Alcohol And Fitness, an Article by Helen Grayson

Alcohol And Fitness

Let’s get one thing clear from the get-go: you should not train while drunk. It’s dangerous to work out when your reactions are slowed and your co-ordination dulled – particularly if you’re using weights or machinery! Even going for a run could result in you falling over and hurting yourself! So restrict your boozy workouts to flailing about on the dancefloor – no matter the intensity of your sudden drunk-guilt about the pizza you ate earlier. So don’t drink and train. This (fairly obvious) proviso aside, however, what is the general consensus on alcohol and fitness? How much do you have to drink before it starts impacting upon your fitness regime? And can it ever be good for you?

Nutritionally Defunct

In general, the answer is that you should avoid alcohol as much as possible if you want to be fit. Although there is a complex relationship between heavy drinking and body weight, it’s worth noting that alcohol contains an awful lot of empty calories. It can’t be stored as energy in the muscles, so the body immediately turns it into fat. If you are working out for weight loss, you may well find the fat frustratingly hard to shift if you’re drinking more than a few units a week. What is more, alcohol can inhibit your body’s mechanisms for metabolising carbohydrates. This not only makes your workout seem a lot tougher (as your muscles are struggling for fuel), but it minimizes the amount of fat you’ll use up during that workout. Not to mention the fact that alcohol dehydrates you. Even if you’re heading to the gym some days after drinking alcohol, if you haven’t replenished lost fluids adequately, you’re going to suffer. So not only is alcohol nutritionally void itself, it can also hinder your body’s methods of working with other forms of nutrition and hydration. Best avoided altogether in the days leading up to your training session.

Inhibits Your Progress

Not only is alcohol bad for fat loss, it’s also bad for muscle gain. How? Well, rat studies and even tentative studies on humans have shown that alcohol can slow or even halt protein synthesis. Protein synthesis is the mechanism by which your body repairs damaged muscles. When you work out, you cause micro-tears in your muscle fibers. In order to fix the damage, your body synthesises protein to replace the torn strands. In order to strengthen the muscle and prevent the injury from happening again, it tends to lay down more fibers than were initially there. This is how muscles grow. Too much drinking will hinder this process. Don’t believe us?

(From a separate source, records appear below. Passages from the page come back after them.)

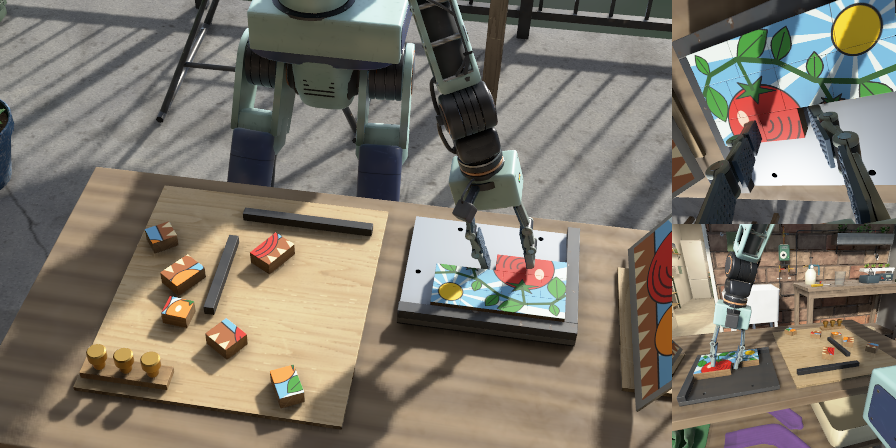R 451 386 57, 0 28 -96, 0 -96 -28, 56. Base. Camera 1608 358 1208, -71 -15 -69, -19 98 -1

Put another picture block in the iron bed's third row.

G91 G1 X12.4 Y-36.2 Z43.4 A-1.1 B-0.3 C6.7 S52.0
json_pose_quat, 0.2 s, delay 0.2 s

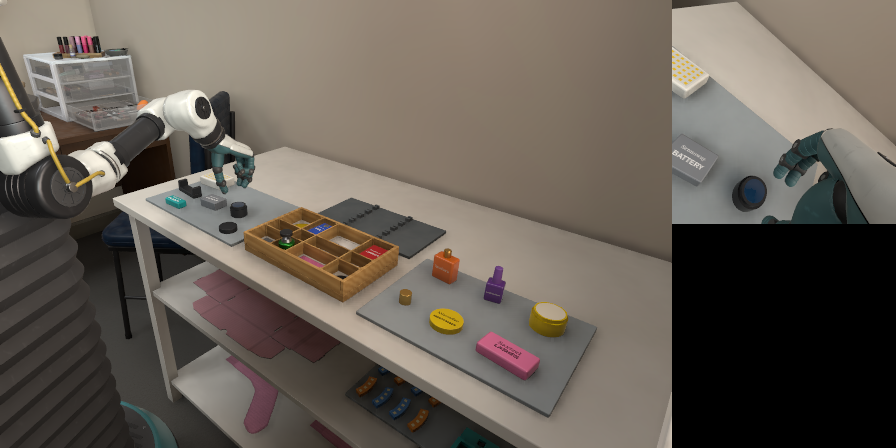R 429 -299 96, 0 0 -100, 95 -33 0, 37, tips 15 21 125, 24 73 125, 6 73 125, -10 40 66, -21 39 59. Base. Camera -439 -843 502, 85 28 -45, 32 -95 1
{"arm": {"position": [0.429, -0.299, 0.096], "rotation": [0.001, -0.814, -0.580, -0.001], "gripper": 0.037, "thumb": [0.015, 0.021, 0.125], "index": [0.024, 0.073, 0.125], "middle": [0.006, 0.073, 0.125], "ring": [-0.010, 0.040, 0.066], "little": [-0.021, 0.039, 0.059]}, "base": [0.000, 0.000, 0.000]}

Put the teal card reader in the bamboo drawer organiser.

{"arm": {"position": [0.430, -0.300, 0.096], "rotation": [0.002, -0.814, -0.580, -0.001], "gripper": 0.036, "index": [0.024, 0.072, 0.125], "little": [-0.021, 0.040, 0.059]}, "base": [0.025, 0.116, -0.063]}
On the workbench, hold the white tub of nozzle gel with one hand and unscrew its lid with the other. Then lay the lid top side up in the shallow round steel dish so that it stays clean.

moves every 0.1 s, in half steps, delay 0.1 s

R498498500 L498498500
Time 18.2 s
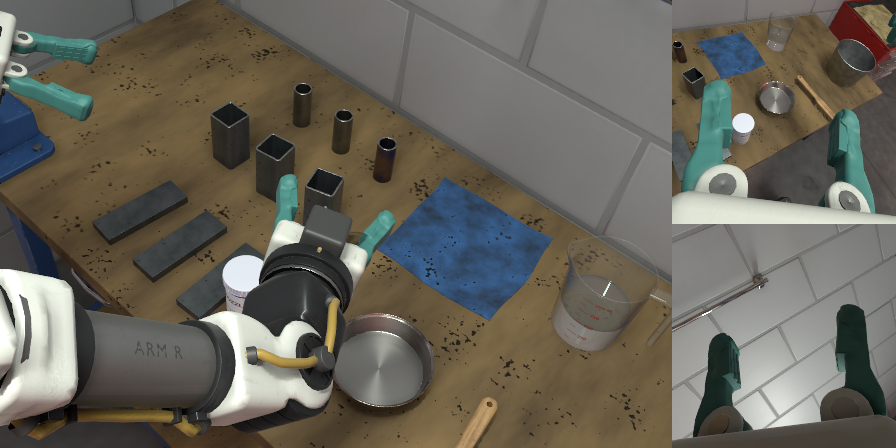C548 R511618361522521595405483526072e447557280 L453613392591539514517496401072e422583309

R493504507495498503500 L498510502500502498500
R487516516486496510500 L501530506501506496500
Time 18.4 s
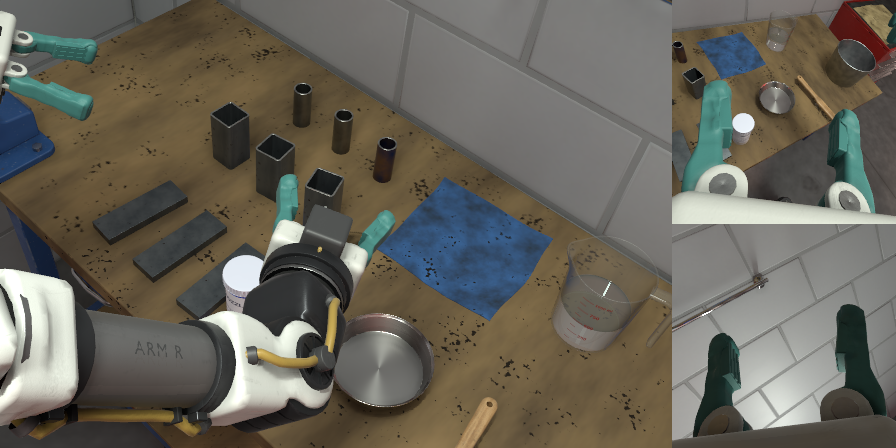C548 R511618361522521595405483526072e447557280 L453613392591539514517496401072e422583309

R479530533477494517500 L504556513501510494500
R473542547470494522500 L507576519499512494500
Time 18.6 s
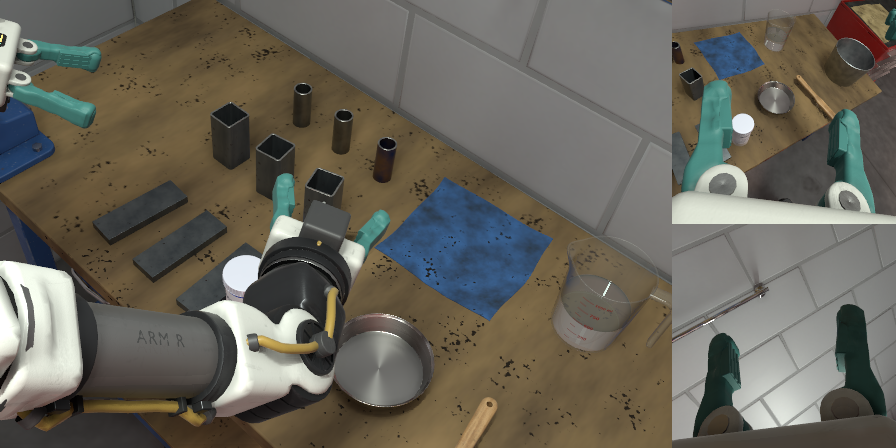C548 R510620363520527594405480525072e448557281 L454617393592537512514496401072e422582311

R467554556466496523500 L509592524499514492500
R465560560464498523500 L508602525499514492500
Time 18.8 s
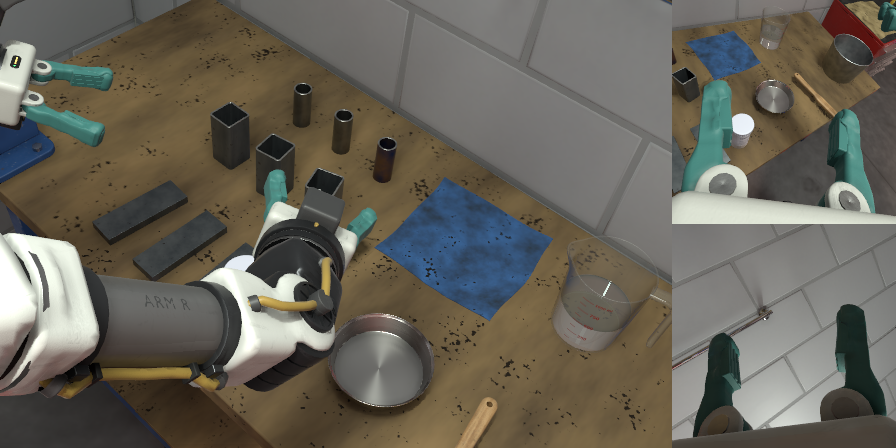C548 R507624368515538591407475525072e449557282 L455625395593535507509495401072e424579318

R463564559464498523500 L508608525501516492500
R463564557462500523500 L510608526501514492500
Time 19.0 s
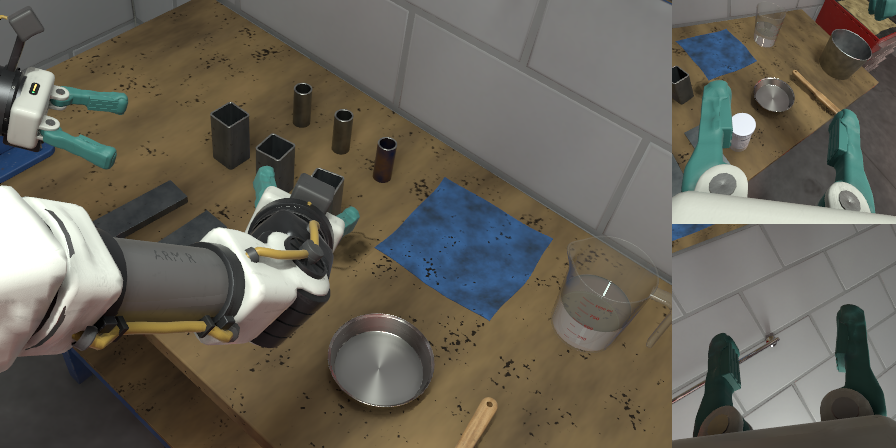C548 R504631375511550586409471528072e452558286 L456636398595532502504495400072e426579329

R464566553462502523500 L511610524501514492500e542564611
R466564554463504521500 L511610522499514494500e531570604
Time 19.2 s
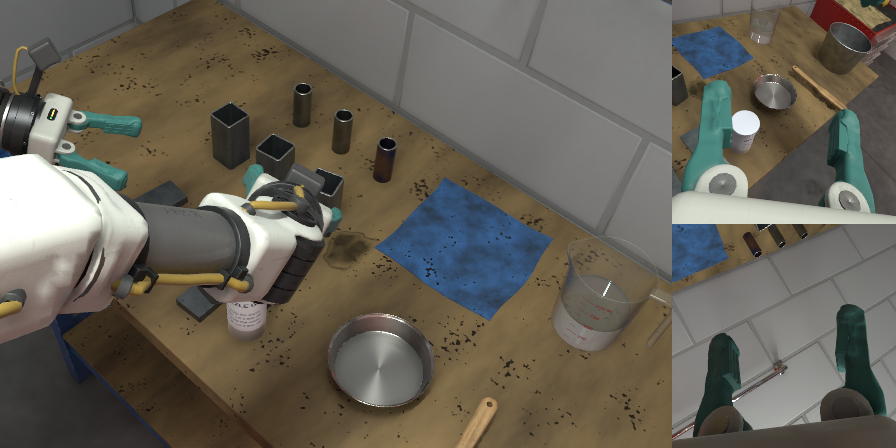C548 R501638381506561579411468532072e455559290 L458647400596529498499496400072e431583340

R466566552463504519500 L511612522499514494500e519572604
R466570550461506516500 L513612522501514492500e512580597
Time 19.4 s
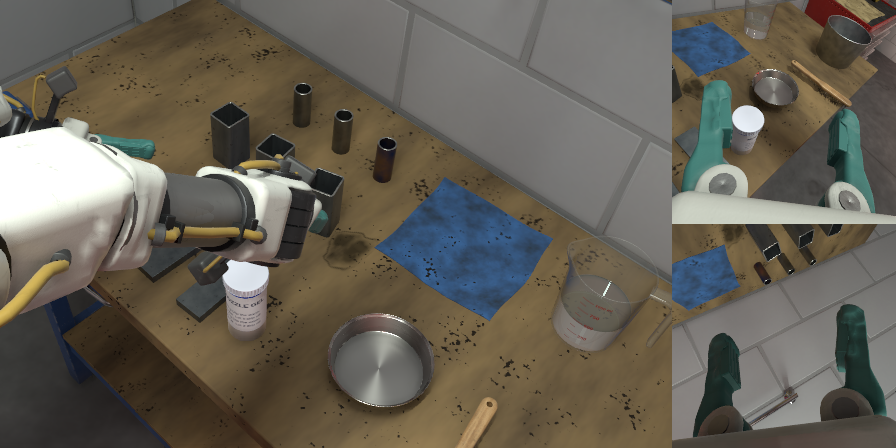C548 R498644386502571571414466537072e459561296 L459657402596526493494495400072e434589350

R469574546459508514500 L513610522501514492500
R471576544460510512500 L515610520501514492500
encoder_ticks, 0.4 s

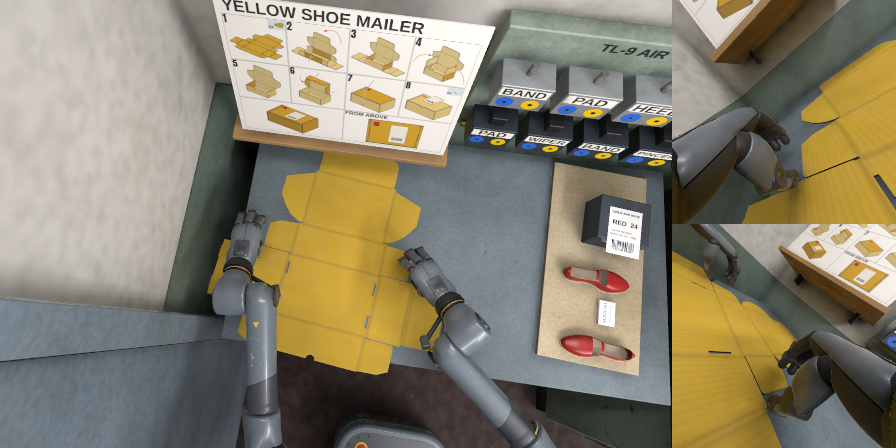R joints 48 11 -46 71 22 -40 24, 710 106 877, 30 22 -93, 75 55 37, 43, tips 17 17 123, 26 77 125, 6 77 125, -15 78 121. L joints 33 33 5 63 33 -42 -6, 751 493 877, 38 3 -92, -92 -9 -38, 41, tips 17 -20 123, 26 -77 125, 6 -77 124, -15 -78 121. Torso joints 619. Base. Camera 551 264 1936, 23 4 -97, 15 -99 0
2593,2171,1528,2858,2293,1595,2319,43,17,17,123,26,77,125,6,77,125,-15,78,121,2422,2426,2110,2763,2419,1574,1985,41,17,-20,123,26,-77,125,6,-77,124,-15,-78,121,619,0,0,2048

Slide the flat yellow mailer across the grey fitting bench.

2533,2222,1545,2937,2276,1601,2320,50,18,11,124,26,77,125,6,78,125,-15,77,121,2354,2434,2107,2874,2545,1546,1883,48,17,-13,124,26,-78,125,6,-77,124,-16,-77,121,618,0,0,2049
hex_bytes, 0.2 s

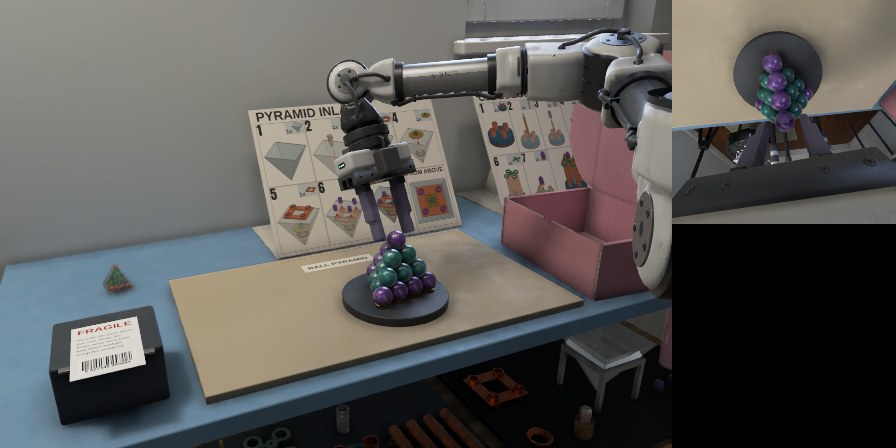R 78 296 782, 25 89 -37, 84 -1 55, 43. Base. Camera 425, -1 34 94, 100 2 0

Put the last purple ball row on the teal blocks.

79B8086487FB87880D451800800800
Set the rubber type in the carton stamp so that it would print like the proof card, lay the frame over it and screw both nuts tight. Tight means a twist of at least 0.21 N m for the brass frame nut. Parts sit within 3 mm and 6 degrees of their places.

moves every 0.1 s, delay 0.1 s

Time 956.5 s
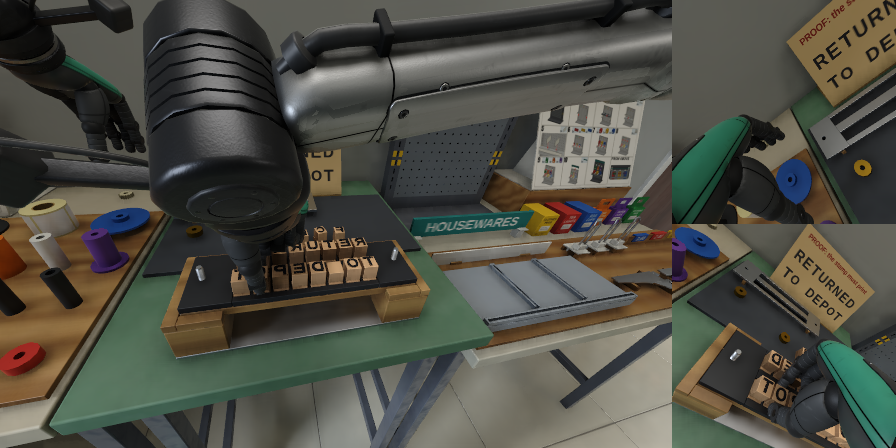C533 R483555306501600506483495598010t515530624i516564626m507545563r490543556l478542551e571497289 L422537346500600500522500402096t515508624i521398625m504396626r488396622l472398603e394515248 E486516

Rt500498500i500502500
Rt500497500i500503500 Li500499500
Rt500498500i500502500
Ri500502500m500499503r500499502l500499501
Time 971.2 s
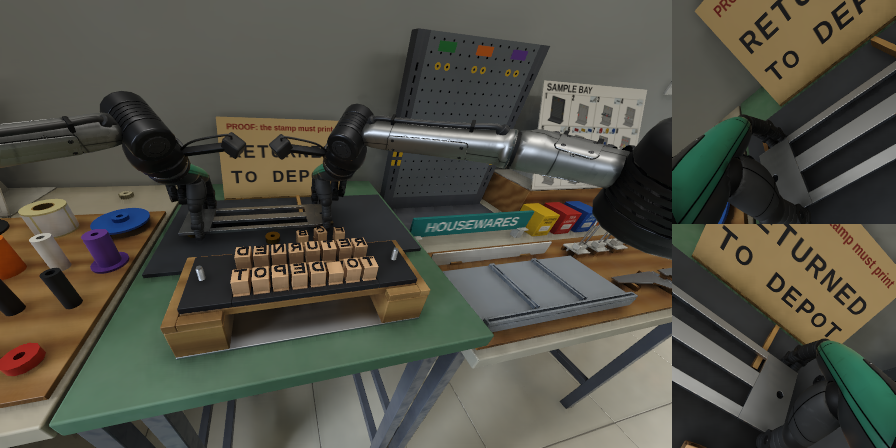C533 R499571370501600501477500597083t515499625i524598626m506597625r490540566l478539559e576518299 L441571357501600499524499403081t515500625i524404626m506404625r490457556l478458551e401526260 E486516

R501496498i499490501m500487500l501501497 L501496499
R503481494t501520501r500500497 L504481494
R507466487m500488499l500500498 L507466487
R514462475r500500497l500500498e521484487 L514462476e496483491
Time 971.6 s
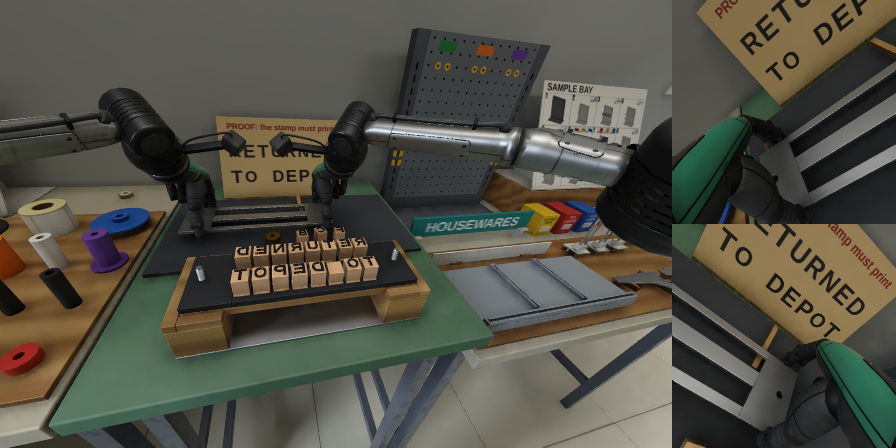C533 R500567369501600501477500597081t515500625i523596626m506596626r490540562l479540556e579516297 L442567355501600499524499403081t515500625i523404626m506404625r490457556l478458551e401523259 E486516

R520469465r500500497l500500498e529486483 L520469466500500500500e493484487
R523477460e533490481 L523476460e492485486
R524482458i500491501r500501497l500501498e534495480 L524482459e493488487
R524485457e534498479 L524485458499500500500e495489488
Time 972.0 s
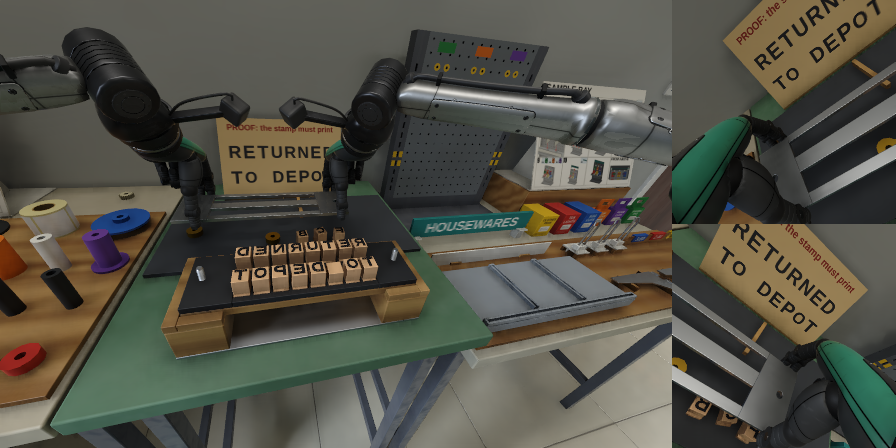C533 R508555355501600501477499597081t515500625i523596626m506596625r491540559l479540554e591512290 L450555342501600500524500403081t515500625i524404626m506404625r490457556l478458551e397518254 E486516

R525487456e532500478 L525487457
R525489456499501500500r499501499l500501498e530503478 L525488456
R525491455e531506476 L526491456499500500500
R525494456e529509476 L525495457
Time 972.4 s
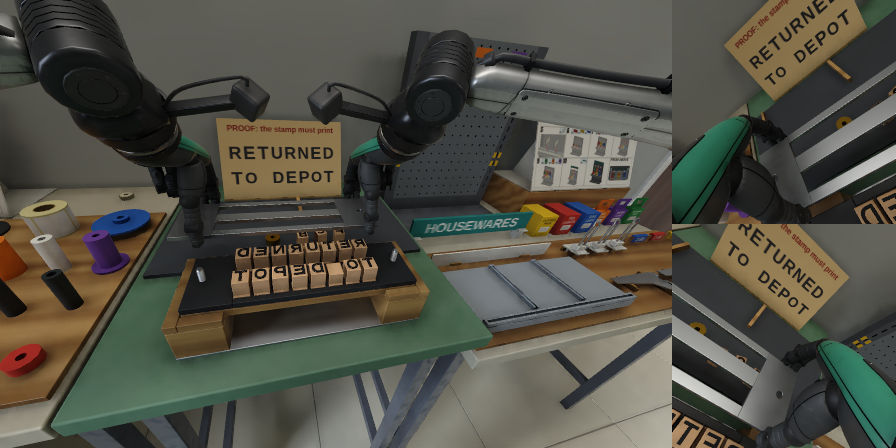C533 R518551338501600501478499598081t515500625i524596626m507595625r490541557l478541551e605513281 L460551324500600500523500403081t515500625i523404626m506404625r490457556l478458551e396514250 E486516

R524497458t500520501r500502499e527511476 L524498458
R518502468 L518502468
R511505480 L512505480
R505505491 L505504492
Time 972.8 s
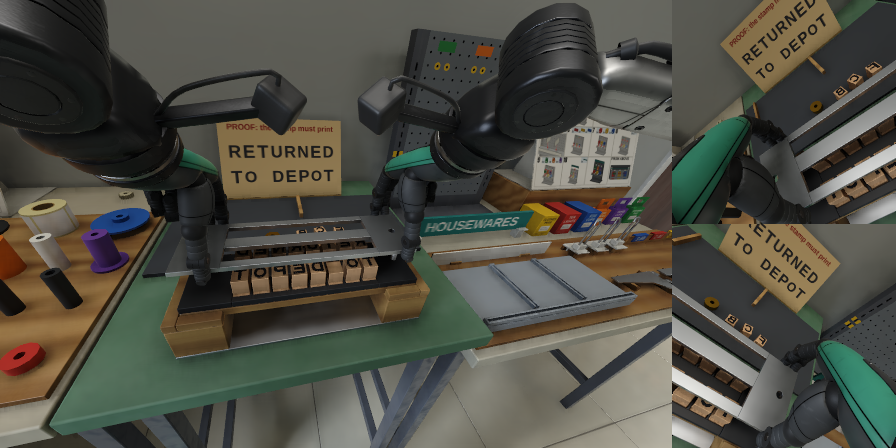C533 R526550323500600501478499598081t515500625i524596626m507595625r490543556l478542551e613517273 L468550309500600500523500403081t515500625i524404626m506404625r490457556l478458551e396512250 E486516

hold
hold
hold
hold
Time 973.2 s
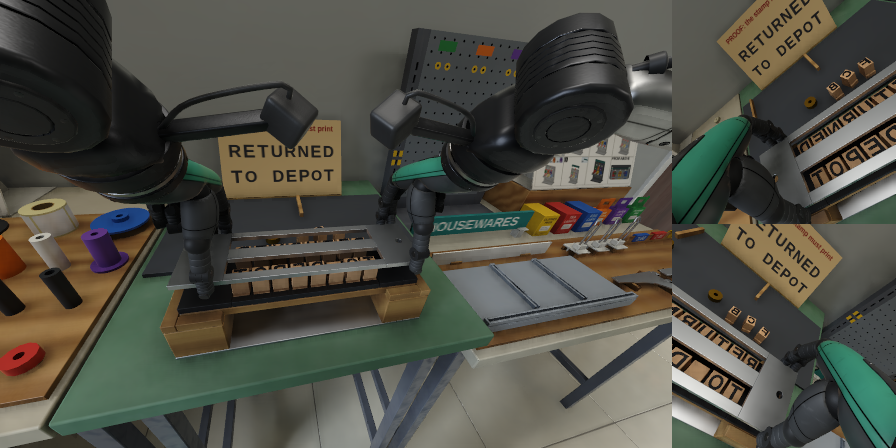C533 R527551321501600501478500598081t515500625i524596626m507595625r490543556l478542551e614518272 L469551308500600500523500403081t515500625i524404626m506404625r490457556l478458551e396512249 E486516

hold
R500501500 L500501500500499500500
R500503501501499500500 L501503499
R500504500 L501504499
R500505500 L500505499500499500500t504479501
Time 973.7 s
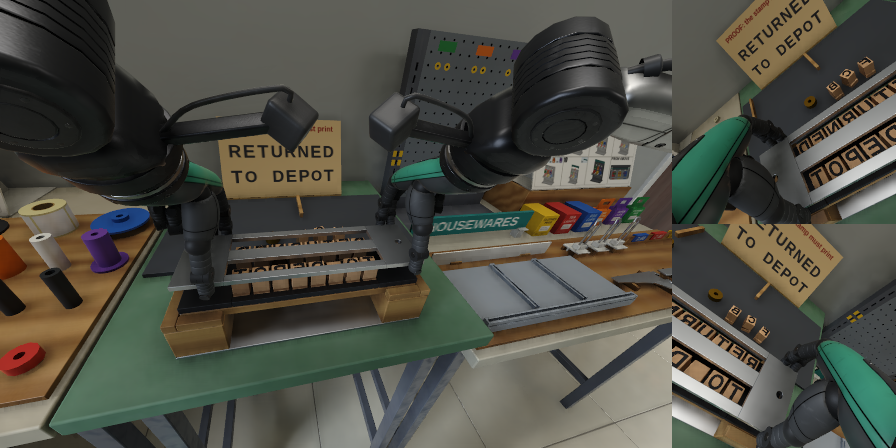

Have a strenuous workout, wake up with sore muscles, and go out drinking. We’re willing to bet that your muscles are just as sore (as well as your head, potentially!) when you wake up the next morning. Then try the same without the drinking. You’ll notice a tangible improvement in your muscle-pain on the second night after working without alcohol, which simply wasn’t there when you drank. This is because your body has been able to heal and build upon the damage while you were not drinking in a manner which it could not achieve while you had alcohol in your system.

Some Benefits?

So, alcohol stops you losing fat, makes your workouts harder, and prevents you from building muscle. And we haven’t even gone into all of the other scary, bad stuff which drinking too much can do to you (your liver is very important! Don’t mess it up!). However, there is some evidence to suggest that moderate drinking can be good for your fitness levels. Before you ignore all of our previous advice and rush to the bar, let it be noted that ‘moderate drinking’ probably means way less drinking than you think. It basically amounts to a couple of glasses of wine per week, or four pints spread out over seven days. Not enough to get you really drunk, not even if consumed all in one evening (well, not enough for most of us, anyway!). However, if you can stick to this spartan amount, then there MAY (although medical opinion is divided upon this!) be some benefits to reap. Some studies suggest that your cardiovascular system may be improved by the ingestion of resveratrol – an antioxidant found in red wine. Furthermore, those who maintain a moderate alcohol intake tend to live longer than those who are teetotal. There are probably more factors than simple physical fitness at play here – but it’s worth paying attention to this nonetheless! However, we cannot stress enough just how limited a ‘moderate’ alcohol intake is. Go over the ‘moderate’ limit, and the negatives quickly and catastrophically begin to outweigh the positives!